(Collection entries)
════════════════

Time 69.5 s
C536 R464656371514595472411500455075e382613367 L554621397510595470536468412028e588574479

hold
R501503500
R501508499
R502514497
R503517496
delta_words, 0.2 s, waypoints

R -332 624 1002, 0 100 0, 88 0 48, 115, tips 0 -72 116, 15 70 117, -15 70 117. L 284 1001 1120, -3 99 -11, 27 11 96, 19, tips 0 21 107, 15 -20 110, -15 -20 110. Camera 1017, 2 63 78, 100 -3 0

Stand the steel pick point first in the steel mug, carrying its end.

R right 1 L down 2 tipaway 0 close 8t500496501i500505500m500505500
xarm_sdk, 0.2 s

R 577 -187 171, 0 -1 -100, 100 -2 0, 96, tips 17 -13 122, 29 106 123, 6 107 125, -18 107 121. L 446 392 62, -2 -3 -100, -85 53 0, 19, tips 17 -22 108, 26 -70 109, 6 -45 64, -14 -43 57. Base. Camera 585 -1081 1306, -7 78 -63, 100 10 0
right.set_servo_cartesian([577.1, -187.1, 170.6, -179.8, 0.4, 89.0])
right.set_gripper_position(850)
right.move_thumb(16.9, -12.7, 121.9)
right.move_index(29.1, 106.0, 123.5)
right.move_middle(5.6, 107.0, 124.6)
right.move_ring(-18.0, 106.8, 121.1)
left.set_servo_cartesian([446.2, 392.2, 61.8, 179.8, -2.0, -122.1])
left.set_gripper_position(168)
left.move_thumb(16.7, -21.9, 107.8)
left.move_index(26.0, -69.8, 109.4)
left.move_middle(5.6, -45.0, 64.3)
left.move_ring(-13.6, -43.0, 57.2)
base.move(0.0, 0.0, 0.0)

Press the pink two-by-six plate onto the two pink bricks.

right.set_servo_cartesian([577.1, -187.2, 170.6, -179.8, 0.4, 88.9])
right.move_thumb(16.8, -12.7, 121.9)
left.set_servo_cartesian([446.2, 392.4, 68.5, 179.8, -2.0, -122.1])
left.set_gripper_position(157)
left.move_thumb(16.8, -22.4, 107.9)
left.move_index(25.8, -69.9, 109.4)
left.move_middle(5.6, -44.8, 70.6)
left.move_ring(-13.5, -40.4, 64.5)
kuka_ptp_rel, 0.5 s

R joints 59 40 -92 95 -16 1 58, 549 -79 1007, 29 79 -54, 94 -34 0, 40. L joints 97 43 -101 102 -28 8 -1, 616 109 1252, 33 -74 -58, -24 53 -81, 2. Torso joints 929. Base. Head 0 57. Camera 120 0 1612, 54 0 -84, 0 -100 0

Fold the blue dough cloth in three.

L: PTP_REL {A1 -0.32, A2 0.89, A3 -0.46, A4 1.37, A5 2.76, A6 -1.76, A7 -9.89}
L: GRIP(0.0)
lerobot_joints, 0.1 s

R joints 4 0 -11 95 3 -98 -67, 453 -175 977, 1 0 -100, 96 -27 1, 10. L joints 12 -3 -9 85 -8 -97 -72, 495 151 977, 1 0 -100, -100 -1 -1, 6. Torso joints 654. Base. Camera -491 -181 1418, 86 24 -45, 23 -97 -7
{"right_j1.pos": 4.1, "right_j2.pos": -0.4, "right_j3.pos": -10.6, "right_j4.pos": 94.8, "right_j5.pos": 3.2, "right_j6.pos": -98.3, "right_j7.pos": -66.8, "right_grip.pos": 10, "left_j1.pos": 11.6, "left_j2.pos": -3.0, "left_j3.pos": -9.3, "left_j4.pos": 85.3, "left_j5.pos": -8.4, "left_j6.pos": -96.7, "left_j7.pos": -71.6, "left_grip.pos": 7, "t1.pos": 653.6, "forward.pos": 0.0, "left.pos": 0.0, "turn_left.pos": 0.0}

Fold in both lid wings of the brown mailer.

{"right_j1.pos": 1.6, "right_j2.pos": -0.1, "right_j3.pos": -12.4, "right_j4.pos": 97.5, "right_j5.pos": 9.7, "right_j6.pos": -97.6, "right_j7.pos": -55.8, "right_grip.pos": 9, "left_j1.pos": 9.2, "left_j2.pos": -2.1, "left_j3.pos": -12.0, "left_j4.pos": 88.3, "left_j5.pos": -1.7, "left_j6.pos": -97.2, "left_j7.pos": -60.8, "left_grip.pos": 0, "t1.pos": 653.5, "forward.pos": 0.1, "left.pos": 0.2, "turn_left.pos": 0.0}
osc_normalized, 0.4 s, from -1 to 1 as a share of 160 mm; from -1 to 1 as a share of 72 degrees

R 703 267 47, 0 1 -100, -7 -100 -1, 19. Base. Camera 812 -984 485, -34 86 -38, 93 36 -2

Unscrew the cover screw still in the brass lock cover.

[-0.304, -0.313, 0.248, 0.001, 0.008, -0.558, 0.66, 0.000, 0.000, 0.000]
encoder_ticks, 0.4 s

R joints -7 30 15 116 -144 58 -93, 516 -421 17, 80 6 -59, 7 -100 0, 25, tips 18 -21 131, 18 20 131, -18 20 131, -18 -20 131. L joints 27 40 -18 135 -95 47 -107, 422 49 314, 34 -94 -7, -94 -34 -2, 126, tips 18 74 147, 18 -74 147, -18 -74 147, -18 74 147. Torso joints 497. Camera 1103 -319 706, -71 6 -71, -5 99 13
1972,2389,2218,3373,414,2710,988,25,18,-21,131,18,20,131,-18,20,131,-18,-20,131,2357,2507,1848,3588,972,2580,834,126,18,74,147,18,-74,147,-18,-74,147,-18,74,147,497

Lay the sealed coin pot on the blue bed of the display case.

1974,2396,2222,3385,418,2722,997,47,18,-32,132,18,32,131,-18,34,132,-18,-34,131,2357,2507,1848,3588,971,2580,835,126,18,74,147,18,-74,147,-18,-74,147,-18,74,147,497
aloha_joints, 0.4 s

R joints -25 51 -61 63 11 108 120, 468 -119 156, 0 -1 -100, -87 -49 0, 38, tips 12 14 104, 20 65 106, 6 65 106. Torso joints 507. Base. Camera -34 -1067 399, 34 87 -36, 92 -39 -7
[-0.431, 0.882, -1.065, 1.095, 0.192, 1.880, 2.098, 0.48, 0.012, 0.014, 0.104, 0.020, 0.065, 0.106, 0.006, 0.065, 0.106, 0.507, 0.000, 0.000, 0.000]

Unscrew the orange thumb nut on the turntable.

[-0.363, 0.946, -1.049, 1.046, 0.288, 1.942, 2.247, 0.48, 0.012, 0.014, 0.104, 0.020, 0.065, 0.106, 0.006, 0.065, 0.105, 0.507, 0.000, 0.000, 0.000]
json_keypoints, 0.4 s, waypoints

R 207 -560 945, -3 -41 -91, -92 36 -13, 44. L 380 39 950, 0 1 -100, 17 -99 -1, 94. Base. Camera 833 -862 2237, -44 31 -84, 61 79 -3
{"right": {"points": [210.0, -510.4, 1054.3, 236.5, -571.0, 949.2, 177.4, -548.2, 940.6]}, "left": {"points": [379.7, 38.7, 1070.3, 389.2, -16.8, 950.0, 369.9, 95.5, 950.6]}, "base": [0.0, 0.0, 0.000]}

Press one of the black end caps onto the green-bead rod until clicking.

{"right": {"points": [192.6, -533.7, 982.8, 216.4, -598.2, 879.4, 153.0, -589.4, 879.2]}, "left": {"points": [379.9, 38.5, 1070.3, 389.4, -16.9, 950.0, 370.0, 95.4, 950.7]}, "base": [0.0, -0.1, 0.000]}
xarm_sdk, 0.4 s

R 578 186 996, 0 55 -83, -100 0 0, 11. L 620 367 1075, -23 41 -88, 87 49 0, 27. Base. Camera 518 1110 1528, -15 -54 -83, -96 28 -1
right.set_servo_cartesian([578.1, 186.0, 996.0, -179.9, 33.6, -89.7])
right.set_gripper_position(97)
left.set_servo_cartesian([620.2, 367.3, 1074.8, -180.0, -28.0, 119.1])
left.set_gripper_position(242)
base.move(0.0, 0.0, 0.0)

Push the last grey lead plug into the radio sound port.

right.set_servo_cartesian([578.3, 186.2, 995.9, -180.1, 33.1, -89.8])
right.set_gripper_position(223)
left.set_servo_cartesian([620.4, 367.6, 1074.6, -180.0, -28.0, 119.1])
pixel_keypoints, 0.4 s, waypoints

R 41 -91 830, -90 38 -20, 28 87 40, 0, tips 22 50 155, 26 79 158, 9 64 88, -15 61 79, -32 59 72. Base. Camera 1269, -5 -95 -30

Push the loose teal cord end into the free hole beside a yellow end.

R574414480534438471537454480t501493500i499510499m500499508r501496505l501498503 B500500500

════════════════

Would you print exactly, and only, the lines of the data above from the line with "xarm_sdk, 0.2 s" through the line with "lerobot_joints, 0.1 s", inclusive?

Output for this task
xarm_sdk, 0.2 s

R 577 -187 171, 0 -1 -100, 100 -2 0, 96, tips 17 -13 122, 29 106 123, 6 107 125, -18 107 121. L 446 392 62, -2 -3 -100, -85 53 0, 19, tips 17 -22 108, 26 -70 109, 6 -45 64, -14 -43 57. Base. Camera 585 -1081 1306, -7 78 -63, 100 10 0
right.set_servo_cartesian([577.1, -187.1, 170.6, -179.8, 0.4, 89.0])
right.set_gripper_position(850)
right.move_thumb(16.9, -12.7, 121.9)
right.move_index(29.1, 106.0, 123.5)
right.move_middle(5.6, 107.0, 124.6)
right.move_ring(-18.0, 106.8, 121.1)
left.set_servo_cartesian([446.2, 392.2, 61.8, 179.8, -2.0, -122.1])
left.set_gripper_position(168)
left.move_thumb(16.7, -21.9, 107.8)
left.move_index(26.0, -69.8, 109.4)
left.move_middle(5.6, -45.0, 64.3)
left.move_ring(-13.6, -43.0, 57.2)
base.move(0.0, 0.0, 0.0)

Press the pink two-by-six plate onto the two pink bricks.

right.set_servo_cartesian([577.1, -187.2, 170.6, -179.8, 0.4, 88.9])
right.move_thumb(16.8, -12.7, 121.9)
left.set_servo_cartesian([446.2, 392.4, 68.5, 179.8, -2.0, -122.1])
left.set_gripper_position(157)
left.move_thumb(16.8, -22.4, 107.9)
left.move_index(25.8, -69.9, 109.4)
left.move_middle(5.6, -44.8, 70.6)
left.move_ring(-13.5, -40.4, 64.5)
kuka_ptp_rel, 0.5 s

R joints 59 40 -92 95 -16 1 58, 549 -79 1007, 29 79 -54, 94 -34 0, 40. L joints 97 43 -101 102 -28 8 -1, 616 109 1252, 33 -74 -58, -24 53 -81, 2. Torso joints 929. Base. Head 0 57. Camera 120 0 1612, 54 0 -84, 0 -100 0

Fold the blue dough cloth in three.

L: PTP_REL {A1 -0.32, A2 0.89, A3 -0.46, A4 1.37, A5 2.76, A6 -1.76, A7 -9.89}
L: GRIP(0.0)
lerobot_joints, 0.1 s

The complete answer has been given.